Bipedal locusts

July 10th, 2007

Looks like we’re taking more than our share of the vegetables: human activities eat up nearly a quarter of the planet’s plant growth. A study of human impact on ecosystems found that we consume 23.8% of Earth’s land-based net primary production. Agriculture makes up more than half the consumption. The rest is other forms of land use and human-caused fires. This is an unprecedented dominance of the biosphere by a single species, and shows how risky large-scale biofuels production could be for the ecosystem.

Genome transplant

July 2nd, 2007

J. Craig Venter of human genome mapping fame has pulled off a major feat: the first genome transplant operation, albeit in a humble bacteria. Researchers at Venter’s private research institute transplanted all the DNA from one bacteria into another bacteria, which converted the recipient cells into replicas of the donor cells. The move is a step toward creating synthetic bacteria and viruses that could be used to make drugs and biofuels and clean up pollution. Here’s Scientific American’s write up.

Springing ahead

June 26th, 2007

Spring comes to the Arctic two weeks earlier, on average, than it did a decade ago thanks to global warming. Global warming affects the Earth’s poles much more strongly than it’s lower latitude regions. A study of plant flowering, insect emergence and bird egg laying shows that for some species Spring arrives as much as 30 days earlier.

Plants go with the climate flow

June 18th, 2007

Home is where the temperature is right as far as plants are concerned, even when great expanses of Arctic Ocean are in the way. An Arctic Island plant study shows that the limiting factor for species migration during climate change is the local climate, not how far the seeds have to go to get there.

Fast melt

May 4th, 2007

The Arctic could be ice-free in summer as soon as 2020. A study of Arctic ice measurements from 1953 to 2006 predicts ice-free summers 30 years earlier than the previously predicted 2050-to-early-22nd-century window. This is not only bad news for polar bears, it accelerates global warming: dark ocean waters absorb more solar heat than reflective ice cover.

Subliminal carrots

April 24th, 2007

Humans can be motivated to work harder without even knowing it. The trick is to subliminally suggest that greater rewards await greater efforts. A brain imaging study showed that subjects worked harder when images of higher amounts of money were flashed to them subliminally than images of lower amounts.

Time does tell

March 1st, 2007

The interactions among plants and insects in a field turns out to be a good measure of the impact of global warming, and the outlook is not promising. Things looked good early on in a field study of grasslands that simulated coming climate change. For two years production and diversity increased. But after five years the grass took over and plant diversity fell by half. Flowering plants in particular were suppressed, leaving insects with far less food.

Collectively simpleminded

January 23rd, 2007

Collaborative tagging sites like del.icio.us are examples of systems that harvest crowd intelligence. The collective behavior of thousands of people acting independently produces a solution.

It turns out that even though people are acting intelligently and independently, collaborative tagging behavior follows two simple rules: the rich get richer, i.e. more popular tags get more popular, and recent tags are picked more frequently than older tags.

Hmm.

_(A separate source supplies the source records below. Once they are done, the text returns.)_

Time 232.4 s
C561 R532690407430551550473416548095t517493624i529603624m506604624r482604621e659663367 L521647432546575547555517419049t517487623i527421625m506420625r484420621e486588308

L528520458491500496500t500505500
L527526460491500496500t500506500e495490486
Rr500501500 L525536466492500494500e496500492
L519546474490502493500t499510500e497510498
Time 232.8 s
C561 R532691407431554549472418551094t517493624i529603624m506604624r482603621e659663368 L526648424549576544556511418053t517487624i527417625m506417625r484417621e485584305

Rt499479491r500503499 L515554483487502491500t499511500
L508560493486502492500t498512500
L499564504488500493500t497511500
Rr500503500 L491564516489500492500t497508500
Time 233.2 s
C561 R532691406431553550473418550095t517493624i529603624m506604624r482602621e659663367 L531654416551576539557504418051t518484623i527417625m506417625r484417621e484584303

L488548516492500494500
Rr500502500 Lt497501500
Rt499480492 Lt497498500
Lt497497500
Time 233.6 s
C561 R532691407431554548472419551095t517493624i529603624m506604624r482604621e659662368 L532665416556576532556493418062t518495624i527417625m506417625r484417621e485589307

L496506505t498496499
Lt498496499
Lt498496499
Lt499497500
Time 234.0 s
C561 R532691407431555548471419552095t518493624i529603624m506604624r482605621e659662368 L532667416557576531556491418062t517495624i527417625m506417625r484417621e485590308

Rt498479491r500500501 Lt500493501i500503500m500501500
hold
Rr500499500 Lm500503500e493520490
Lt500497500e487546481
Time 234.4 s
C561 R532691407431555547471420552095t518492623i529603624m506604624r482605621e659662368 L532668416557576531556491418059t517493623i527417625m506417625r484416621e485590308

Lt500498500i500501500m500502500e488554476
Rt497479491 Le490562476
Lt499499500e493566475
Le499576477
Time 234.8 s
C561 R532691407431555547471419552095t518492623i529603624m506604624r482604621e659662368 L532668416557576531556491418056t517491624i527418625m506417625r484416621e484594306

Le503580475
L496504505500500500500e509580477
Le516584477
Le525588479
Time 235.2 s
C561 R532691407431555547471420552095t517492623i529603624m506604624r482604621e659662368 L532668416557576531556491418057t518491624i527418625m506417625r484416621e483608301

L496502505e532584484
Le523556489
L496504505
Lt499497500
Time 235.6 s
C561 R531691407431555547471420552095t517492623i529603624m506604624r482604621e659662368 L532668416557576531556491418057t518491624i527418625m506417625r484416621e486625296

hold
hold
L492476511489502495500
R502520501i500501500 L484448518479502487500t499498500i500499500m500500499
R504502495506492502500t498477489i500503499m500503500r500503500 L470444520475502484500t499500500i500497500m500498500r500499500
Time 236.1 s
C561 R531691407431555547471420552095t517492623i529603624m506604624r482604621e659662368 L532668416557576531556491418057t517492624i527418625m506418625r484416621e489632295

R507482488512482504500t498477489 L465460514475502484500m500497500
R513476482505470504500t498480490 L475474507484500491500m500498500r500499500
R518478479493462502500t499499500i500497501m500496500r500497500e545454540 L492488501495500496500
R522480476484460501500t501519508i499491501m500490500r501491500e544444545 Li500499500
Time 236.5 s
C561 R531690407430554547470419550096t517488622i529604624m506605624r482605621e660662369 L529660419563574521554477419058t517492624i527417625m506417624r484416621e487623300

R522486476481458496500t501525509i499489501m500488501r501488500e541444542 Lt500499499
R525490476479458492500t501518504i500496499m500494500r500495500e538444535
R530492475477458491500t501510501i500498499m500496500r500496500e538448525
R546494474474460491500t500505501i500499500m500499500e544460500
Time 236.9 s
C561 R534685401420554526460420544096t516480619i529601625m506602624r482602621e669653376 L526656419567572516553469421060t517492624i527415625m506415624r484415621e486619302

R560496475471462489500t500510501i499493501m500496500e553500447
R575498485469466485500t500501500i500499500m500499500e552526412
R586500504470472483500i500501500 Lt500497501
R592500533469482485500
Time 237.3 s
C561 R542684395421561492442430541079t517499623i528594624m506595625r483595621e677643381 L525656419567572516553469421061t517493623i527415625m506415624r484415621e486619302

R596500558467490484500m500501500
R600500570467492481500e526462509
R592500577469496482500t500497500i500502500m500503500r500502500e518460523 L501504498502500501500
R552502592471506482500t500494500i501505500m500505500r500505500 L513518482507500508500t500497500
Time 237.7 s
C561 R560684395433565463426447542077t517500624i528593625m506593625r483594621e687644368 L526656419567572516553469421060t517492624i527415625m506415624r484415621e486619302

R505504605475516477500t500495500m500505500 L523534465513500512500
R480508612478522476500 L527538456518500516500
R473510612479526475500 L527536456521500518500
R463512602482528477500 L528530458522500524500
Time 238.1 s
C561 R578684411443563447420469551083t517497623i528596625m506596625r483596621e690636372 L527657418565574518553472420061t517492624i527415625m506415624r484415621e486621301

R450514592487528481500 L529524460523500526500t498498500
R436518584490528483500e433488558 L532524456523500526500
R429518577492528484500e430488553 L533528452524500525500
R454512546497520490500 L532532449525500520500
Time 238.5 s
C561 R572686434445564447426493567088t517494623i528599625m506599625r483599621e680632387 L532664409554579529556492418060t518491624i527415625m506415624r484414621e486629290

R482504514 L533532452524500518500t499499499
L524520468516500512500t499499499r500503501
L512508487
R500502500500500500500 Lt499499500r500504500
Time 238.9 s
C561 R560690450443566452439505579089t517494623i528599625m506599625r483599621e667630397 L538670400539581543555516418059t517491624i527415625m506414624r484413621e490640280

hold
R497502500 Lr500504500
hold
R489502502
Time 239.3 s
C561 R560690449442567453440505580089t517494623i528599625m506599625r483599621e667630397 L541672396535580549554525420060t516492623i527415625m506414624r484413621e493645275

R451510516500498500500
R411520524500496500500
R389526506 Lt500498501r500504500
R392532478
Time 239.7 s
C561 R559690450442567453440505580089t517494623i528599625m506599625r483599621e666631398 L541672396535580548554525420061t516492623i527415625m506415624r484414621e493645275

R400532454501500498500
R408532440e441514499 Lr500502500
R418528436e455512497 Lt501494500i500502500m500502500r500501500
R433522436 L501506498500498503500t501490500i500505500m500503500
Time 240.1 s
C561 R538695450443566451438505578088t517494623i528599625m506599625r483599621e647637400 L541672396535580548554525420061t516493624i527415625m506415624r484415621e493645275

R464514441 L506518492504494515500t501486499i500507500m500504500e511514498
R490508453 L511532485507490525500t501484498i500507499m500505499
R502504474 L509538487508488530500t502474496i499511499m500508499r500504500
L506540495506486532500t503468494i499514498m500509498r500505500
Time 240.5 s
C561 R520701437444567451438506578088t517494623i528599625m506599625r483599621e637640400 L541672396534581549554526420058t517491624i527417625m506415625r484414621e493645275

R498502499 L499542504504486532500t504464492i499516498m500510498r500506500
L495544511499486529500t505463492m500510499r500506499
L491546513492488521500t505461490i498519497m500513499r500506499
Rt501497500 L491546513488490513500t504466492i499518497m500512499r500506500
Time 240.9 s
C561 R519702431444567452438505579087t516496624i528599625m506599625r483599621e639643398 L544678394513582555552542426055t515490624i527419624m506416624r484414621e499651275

If something can be modeled it can often be reverse-engineered. So what happens when someone comes up with an algorithm that does “collaborative” tagging automatically?

Subliminally impaired

December 18th, 2006

It turns out that subliminal distractions throw off your game more than the consciously annoying kind. A study found that subliminal visual distractions impaired task performance more than visual distractions that subjects consciously perceived. It looks like subliminal visual distractions get past the parts of the brain that filter out visual noise.

Cross-species cooperation

December 13th, 2006

Some animals hunt cooperatively, but usually the teamwork involves the same species. Scientists have found an example of cross-species cooperative hunting in the Red Sea — groupers and giant moray eels.

Groupers hunt in open water and moray eels hunt in coral reefs. Prey fish fleeing groupers often take shelter in coral reefs and prey fish fleeing moray eels often take to open water. This sets the stage for a strategic partnership.

The scientists saw groupers signaling moray eels by approaching the eels and shaking their heads from side to side. The eels then followed the groupers and they hunted together. Sometimes during the hunt, groupers stood on their heads to signal that prey was hiding in particular crevices.

The theory is the partnership works because groupers and moray eels swallow their prey in a single bite so there is no fighting over carcasses to sour the relationship.